Wildernesse Conservation Area was first designated in 1994 and was extended in 1998 to include virtually the whole of the former Wildernesse Estate. The area covered is now 40 hectares and includes four listed buildings.
Open countryside to the south and east of Wildernesse is designated a Special Landscape Area and an Area of Outstanding Natural Beauty.
The Conservation Area consists entirely of a residential estate formed in the 1920s and later around an existing 18th Century large house. It is bounded on the south, west and east sides by local roads and abuts the Seal Conservation Area at its north end. Three private roads cross the area, running roughly from east to west. The residents of the Conservation Area control the use of these roads. There are no shops, public buildings or transport routes within the Area, although a major outdoor Sports facility/School lies immediately to the north-west.
The most notable built feature of the area is the house (formerly Wildernesse House, now Dorton House, (a School for the Blind) around which the estate was built. The other outstanding features are the tree-lined private roads and extensive planting within the grounds of the residential properties.

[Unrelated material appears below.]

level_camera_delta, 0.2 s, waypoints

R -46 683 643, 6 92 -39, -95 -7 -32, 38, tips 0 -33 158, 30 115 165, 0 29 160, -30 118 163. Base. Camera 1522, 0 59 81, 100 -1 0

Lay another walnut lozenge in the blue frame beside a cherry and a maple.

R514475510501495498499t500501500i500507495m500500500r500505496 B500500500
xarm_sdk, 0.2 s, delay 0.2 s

Wildernesse is effectively a suburb of Sevenoaks, lying to the east of the urban area and immediately to the south of the A25. The nearest major railway station is 3km away at Sevenoaks (there is a small station nearby at Bat and Ball). From the A25, the M25/M26 junction is approximately 6km from the edge of the Conservation area.
Sevenoaks and its environs lie in a valley between the North Downs and the foot of the Greensand ridge to the south. The land to the south and east is extensively wooded.